Overall, 47% and 51% of patients receiving ruxolitinib or BAT died by the cutoff date, which included 28% and 24% during the randomization period, respectively. Most deaths were related to acute GVHD, but the most commonly reported causes were underlying disease progression, multiple organ dysfunction syndrome, and septic shock.

The multicenter, open-label REACH2 study randomized patients 1:1 to receive either ruxolitinib or the investigator’s choice of therapy from a list of 9 commonly used treatment options.
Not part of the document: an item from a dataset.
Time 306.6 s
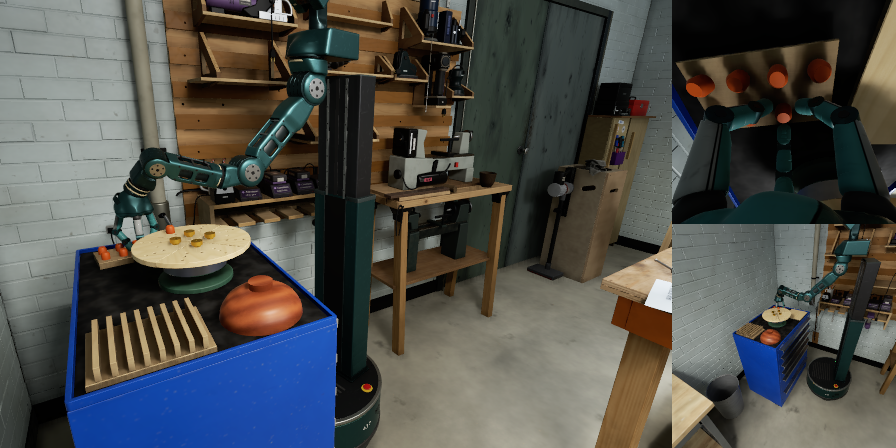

Ruxolitinib was given orally at 10 mg twice daily and was modified for AEs per provided guidance if necessary.

The therapeutic options in the control arm included anti-thymocyte globulin, extracorporeal photopheresis, mesenchymal stromal cells, low-dose methotrexate, mycophenolate mofetil, a mammalian target of rapamycin inhibitor of either everolimus or sirolimus, etanercept, or infliximab. Crossover to ruxolitinib was permitted beginning on day 28 if the patients did not have a response or had lost response and did not have signs of chronic GVHD after receiving additional systemic therapy.
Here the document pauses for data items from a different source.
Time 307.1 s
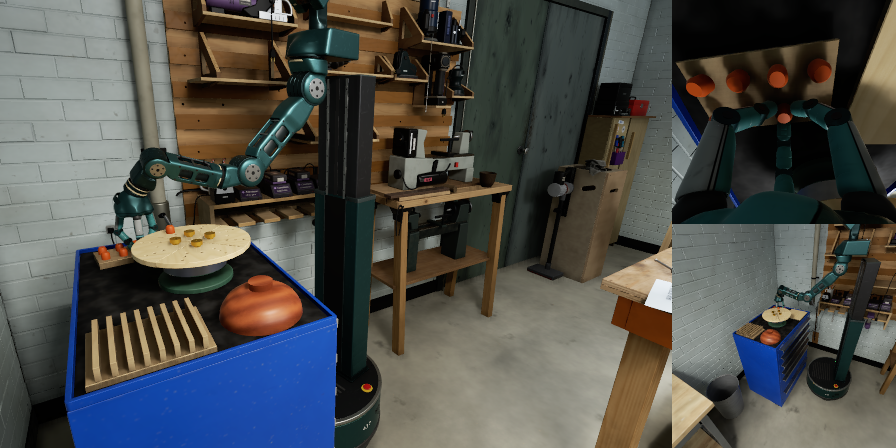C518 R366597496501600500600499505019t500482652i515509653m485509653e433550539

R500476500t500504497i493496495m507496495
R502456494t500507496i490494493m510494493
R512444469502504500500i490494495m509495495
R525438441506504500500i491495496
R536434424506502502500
To be eligible, patients had to be at least 12 years or older and received previous allogeneic stem cell transplant. They had to be refractory to glucocorticoids and have myeloid and platelet engraftment. Patients were excluded from the study if their tumor relapsed after transplant in the last 6 months, had a relapsed primary cancer after transplant, or received more than 1 prior treatment for glucocorticoid-refractory acute GVHD.

Ruxolitinib was approved by the FDA in 2019 as treatment of adult and pediatric patients aged 12 years or older with steroid-refractory acute GvHD, based on the earlier phase II REACH-1 trial. The phase III REACH-2 study is ongoing and aim to enroll 310 patients. Full results from the study are expected in the second half of 2020.1


  1. Novartis announces data showing Jakavi® (ruxolitinib) more effective than best available therapy in acute graft-versus-host disease [news release]. Basel, Switzerland: Novartis; April 22, 2020. Accessed April 23, 2020.
  2. Zeiser R, von Bubnoff N, Butler J, et al. Ruxolitinib for glucocorticoid-refractory acute graft-versus-host disease [Published Online April 22, 2020]. NEJM. DOI: 10.1056/NEJMoa1917635.